Aussi, la démonstration présentée plus haut ne correspond pas encore à la réalité des clients. Outre le fait que Maestro est disponible depuis le 30 avril et Agent Builder depuis le début du mois de mai, l’éditeur leur recommande de débuter par de petits cas d’usage. Les fameux « quick wins ».
L’espoir d’un effet boule de neige
Les clients présents lors de l’événement (Saint-Gobain, Manutan, Leroy Merlin, BPCE, FDJ et Auchan) sont à différents niveaux de réflexions et de déploiements de leur stratégie agentique.
Certains d’entre eux ont déjà lancé des POC et des MVP avec UiPath ou un intégrateur. Tri des demandes clients par mail et réponses en fonction de leur complexité, rédaction de la documentation et génération des tests d’un MES, préparation de rendez-vous clients, évaluation de la conformité à la norme SOC 2… les cas d’usage envisagés sont variés.
D’autres comme Auchan s’appuient sur les plateformes agentiques tierces, ici Google Cloud, pour certains cas d’usage sans forcément un lien direct avec leurs bots RPA.
Tous voient le potentiel de l’IA agentique. Tous sont aussi convaincus que des phases d’évaluation et d’essais sont nécessaires avant la mise en production d’une telle technologie.
« La limite, c’est qu’il ne faut pas déployer l’IA agentique à tout prix. La RPA classique peut suffire largement à satisfaire les besoins des métiers ».

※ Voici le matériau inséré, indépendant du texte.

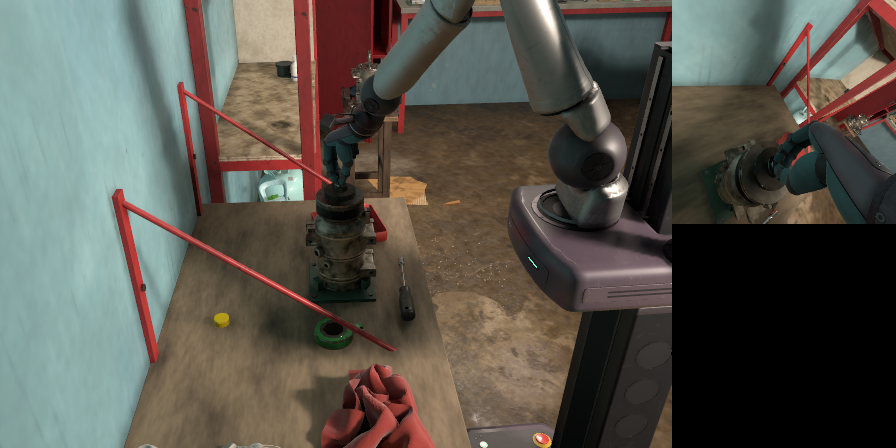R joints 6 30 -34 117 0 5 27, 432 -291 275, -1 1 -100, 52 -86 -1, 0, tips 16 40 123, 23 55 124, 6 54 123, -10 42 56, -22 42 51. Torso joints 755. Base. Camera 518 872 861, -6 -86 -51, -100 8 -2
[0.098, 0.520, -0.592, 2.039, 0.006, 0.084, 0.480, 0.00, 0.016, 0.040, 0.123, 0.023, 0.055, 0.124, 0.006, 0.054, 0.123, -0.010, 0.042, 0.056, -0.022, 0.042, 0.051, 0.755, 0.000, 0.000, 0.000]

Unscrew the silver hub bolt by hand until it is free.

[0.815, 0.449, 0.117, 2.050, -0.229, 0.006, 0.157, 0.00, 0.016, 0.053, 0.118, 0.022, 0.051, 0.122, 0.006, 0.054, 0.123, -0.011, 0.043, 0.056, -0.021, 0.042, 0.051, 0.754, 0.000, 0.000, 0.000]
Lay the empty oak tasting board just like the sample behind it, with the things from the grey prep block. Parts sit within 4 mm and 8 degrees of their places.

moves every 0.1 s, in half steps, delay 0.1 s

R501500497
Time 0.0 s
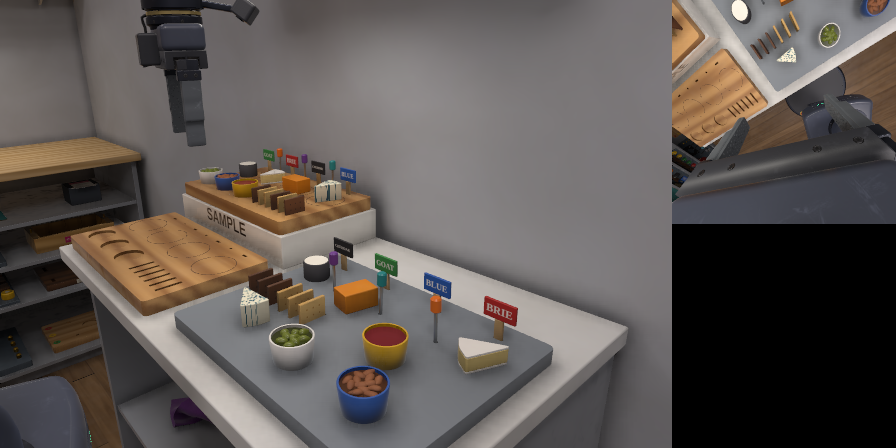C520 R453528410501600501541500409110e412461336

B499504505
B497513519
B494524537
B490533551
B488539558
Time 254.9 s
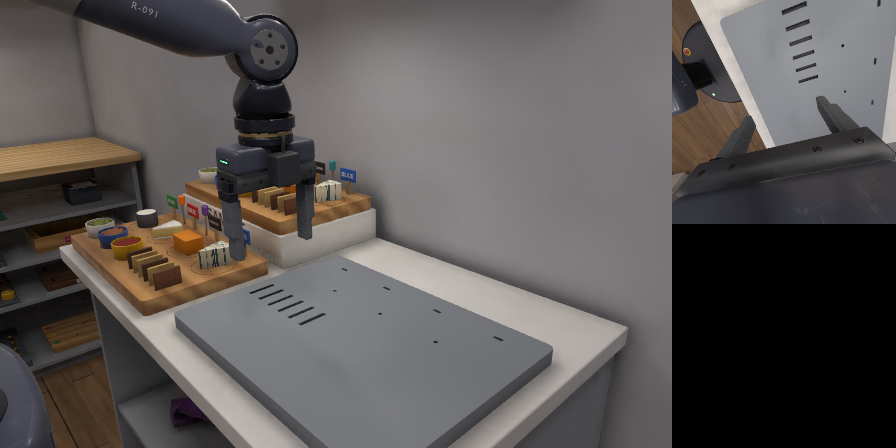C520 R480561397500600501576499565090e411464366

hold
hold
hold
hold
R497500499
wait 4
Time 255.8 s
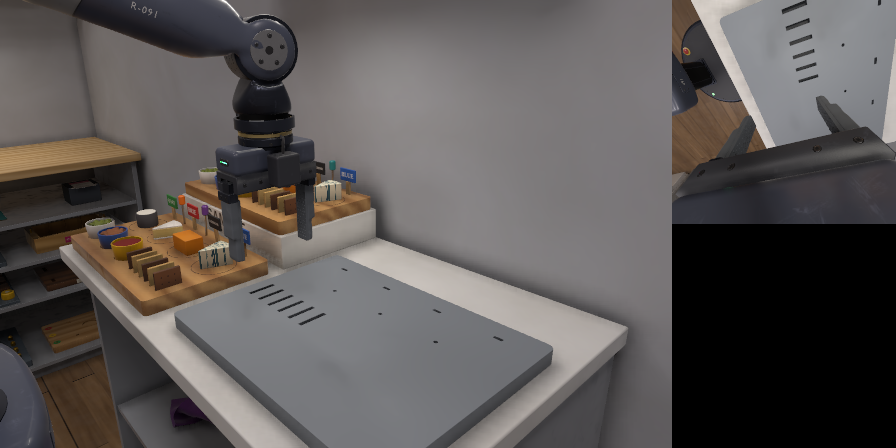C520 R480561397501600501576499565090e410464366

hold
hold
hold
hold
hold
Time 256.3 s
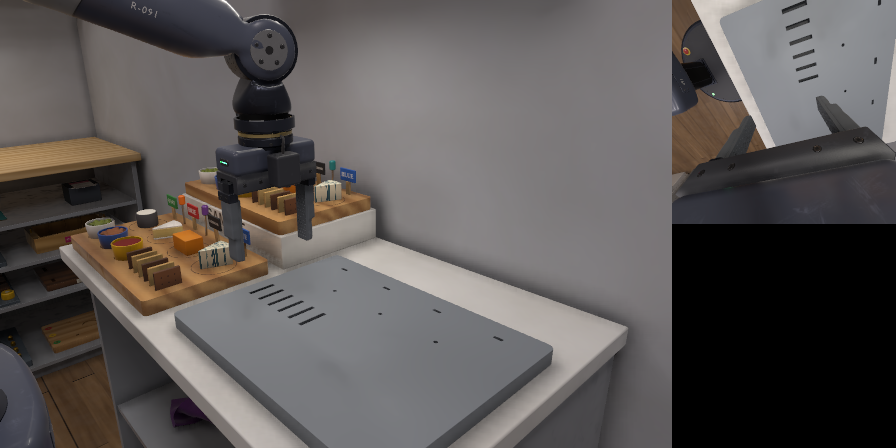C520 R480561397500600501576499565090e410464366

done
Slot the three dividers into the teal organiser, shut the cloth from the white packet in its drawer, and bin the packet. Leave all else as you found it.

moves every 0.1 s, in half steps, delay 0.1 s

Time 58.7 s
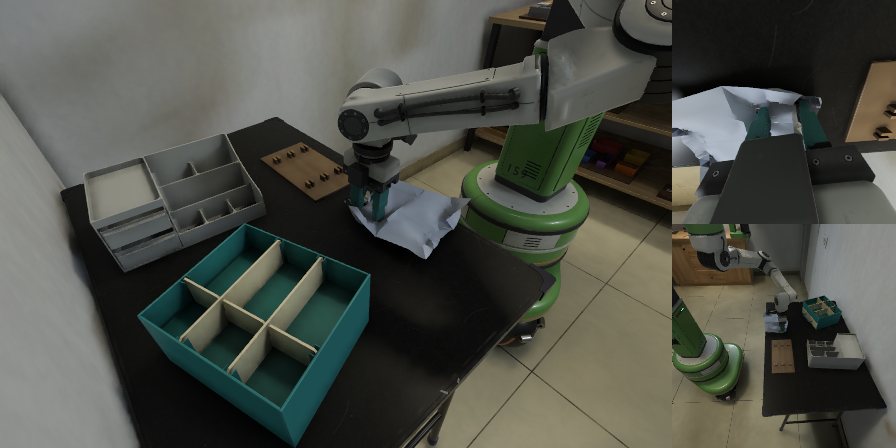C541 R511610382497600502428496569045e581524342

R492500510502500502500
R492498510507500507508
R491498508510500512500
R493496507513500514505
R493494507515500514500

Hassan El kochihiResponsable automatisation intelligente, BPCE
« Cela [l’IA agentique] nous ouvre des portes que nous pensions fermées auparavant », déclare Hassan El kochihi, responsable automatisation intelligente chez BPCE. « La limite, c’est qu’il ne faut pas déployer l’IA agentique à tout prix. La RPA classique peut suffire largement à satisfaire les besoins des métiers ».
Pour l’heure, Hassan El kochichi estime que les agents IA vont permettre d’obtenir de petits retours sur investissement. « En revanche, puisque nous serons capables de les déployer à large échelle, les gains sont exponentiels », envisage-t-il.
Un simple agent IA capable d’automatiser la prise de congés à travers des SI isolés est perçu comme un outil intéressant à la fois pour les métiers et les RH. Surtout dans un grand groupe.
Maestro et Agent Builder arrivent sur site en mars 2026
Certains clients ne peuvent pas encore déployer les agents IA d’UiPath ou se servir de sa plateforme d’orchestration. De fait, l’éditeur a une forte empreinte auprès d’acteurs régulés.
« Nous nous engageons à rendre Maestro et Agent Builder disponibles on-premise d’ici mars prochain », lance Daniel Dines devant le partenaire de clients français. « En attendant, nous encourageons nos clients à commencer avec notre offre cloud, avec des données anonymisées ou synthétiques, avant de passer en production on-premise ».
« Nous travaillons également sur des technologies garantissant que même dans le cloud, les données restent invisibles pour nous, grâce à des VM signées et des données chiffrées localement avec des clés gérées par nos clients », complète-t-il. Uipath entend donc se mettre à l’informatique confidentielle.